Some of those who have been sentenced have committed rape and violent crimes. Here they are mixed with petty criminals and adolescents.

About 140 inmates are soldiers who are still receiving a wage. They can therefore afford food, but before food supplies arrived those who survived did so on the kindness of relatives living close enough to help.

Mamoudi hopes that more government assistance will be forthcoming with aid organisations bringing to light the prison conditions.

Once dependable food, medicine and water supplies, and functioning latrines are in place, reconstruction of the prison is needed and a separation of adolescents from adults.

Bailey calls the combination of rebels and soldiers held among other inmates, and the "alarmingly high" levels of sexual violence in the DRC, a "very volatile situation".

She cites a mutiny in Goma prison, in the east, in 2009, where rioting prisoners got a hold of weapons, easily smuggled into penitentiaries, killed a guard and raped female prisoners.

In the long-term, however, the country's judiciary must be able to cope with the volume of cases, while petty criminals and those accused of more serious crimes need to be separated.

Parliamentary review

Mende said the government was making progress in establishing a judicial system. It has located magistrates and, although he acknowledged that overcrowding remains, he said 36 people from Bunia jail have been tried.

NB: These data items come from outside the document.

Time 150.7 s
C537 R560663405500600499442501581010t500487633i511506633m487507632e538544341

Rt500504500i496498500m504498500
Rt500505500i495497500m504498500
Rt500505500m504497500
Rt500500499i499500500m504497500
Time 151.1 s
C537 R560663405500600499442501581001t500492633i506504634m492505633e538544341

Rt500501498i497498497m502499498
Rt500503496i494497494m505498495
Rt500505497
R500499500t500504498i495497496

Mende added that the new judicial system is under review in parliament and will be in place "before March".

"After two or three months we will deal with all these people who are awaiting their trials."

Belgium, the EU and the UK have provided assistance recently, and Bailey says prison conditions have received increased non-governmental and government attention of late.

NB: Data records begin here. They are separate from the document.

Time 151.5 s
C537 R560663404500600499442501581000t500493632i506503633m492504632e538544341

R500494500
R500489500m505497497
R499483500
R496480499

"But achieving real results will require substantially improving the justice system as a whole so that people receive fair and timely trials, rather than only focusing on the prisons," she said.

"It is widely acknowledged that the government has a long road ahead to bring some measure of peace and governance to the country, and the most crucial element is reforming its security sector."

Meanwhile, policemen enter the prison intermittently to keep some order, leaving their guns outside lest they be stolen.